Ice plants growing on the Mendocino Headlands
Midway through the hike, as the trail wrapped around a cove in between two headlands, a sea cave came into view. This particular cave had effectively become a tunnel, connecting to the sea on two ends.

Sea cave at the Mendocino Headlands
In total, the trail visited three separate headlands over the course of hugging the coast for one mile, with the most protruberant of these headlands- what I assume must be Point Mendocino itself- coming last. As this hike was so close to town, we did see a good number of other hikers out, especially as sunset approached; however, there was enough coast here to spread out and the hike never felt crowded.

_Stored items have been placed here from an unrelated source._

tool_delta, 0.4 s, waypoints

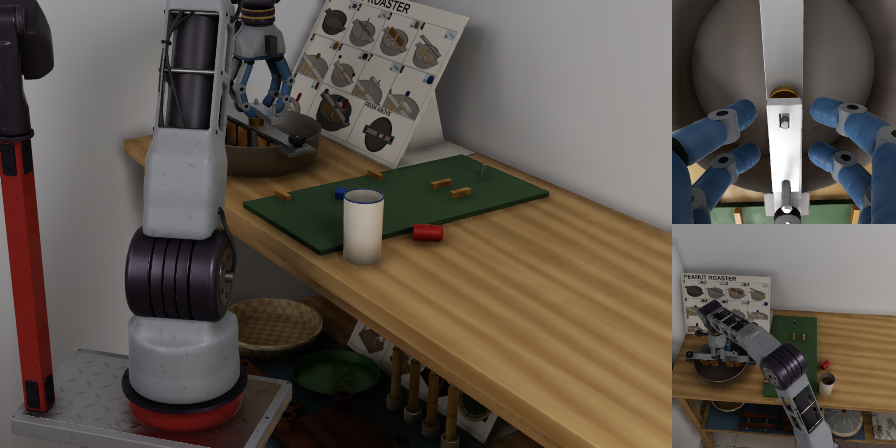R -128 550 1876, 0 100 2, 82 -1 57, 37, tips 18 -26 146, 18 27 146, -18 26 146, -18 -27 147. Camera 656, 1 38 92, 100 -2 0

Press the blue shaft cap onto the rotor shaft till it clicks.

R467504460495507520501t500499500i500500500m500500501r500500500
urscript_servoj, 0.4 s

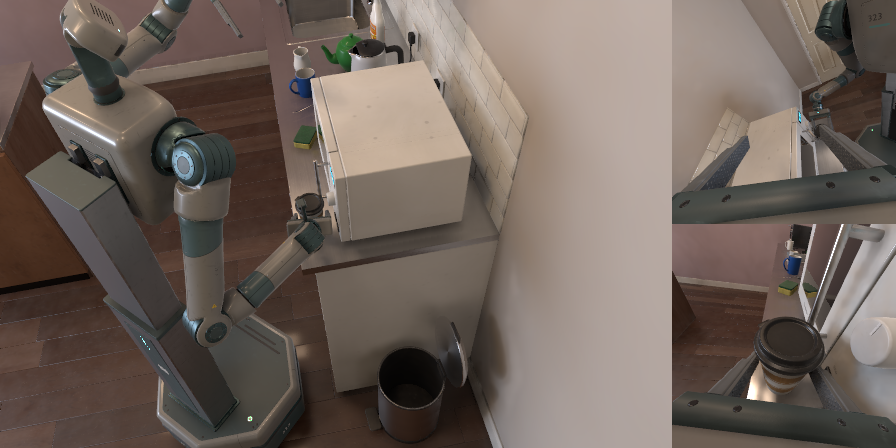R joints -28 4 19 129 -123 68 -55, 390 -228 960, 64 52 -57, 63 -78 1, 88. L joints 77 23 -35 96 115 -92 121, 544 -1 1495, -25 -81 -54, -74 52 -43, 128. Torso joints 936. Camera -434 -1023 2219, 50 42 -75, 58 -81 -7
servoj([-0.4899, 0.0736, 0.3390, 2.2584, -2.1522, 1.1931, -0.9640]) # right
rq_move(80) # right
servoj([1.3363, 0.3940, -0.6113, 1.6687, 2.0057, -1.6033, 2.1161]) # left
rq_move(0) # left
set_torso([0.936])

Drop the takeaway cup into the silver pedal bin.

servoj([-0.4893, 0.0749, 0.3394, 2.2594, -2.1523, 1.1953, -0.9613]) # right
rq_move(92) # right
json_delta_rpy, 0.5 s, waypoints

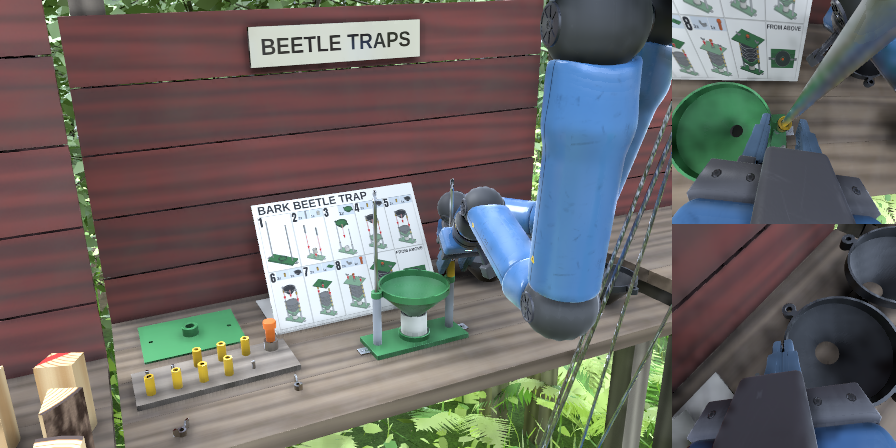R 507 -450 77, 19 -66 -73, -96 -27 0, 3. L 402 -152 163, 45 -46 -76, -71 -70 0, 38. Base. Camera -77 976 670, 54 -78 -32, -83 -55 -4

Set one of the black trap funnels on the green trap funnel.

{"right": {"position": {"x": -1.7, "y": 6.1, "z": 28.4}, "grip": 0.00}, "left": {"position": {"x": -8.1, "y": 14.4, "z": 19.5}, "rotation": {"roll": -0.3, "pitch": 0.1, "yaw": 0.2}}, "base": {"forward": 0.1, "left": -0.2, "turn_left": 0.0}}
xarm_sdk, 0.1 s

The proximity of the town did not make the wild surf and rugged coast seem any less wild or rugged.

Mendocino Coast
Surf pounds the Mendocino Coast
As we wrapped around the final headland, we came to a massive sinkhole. Set slightly back from the coastal bluffs, this sinkhole connected through to a deep sea cave underneath, with seawater and waves washing in from the sea. A trail wrapped around the entire rim of the sinkhole and a wooden fence prevented visitors from getting too close to the edge. I actually found this sinkhole more impressive than the better known Devil's Punchbowl in Russian Gulch State Park; even though it was smaller, it was thrilling to see waves wash through the cave below us.

Sinkhole
As we hiked onward from the sinkhole, there were more views of the town of Mendocino, which sits atop coastal bluffs above Portuguese Beach. The town takes its name from a Spanish name for the region, bestowed when California was under Spanish control. The redwood lumber industry birthed the immigrant settlements along the North Coast, including the town of Mendocino: the area was originally populated by the Pomo people but the discovery of redwood forests along the coast led to the construction of a lumber mill that fueled the growth of the current town. Settlers during that period included many transplants from New England and southern China, who were then responsible for the town's New England-style architecture and the Temple of Kwan Tai. Once the old-growth redwoods were gone, the lumber industry when bust, but the town of Mendocino recovered in the latter half of the 20th century by redefining itself as an artists' colony and attracting tourists to its charming seaside location.

The town of Mendocino and Portuguese Beach
From the sinkhole, we followed the wide main trail to its end, leaving the coastal bluffs behind. The trail ended by joining up with Main Street on the western edge of town. This was an enjoyable hike to enjoy the natural scenery near Mendocino's charming streets; don't leave town without doing this walk.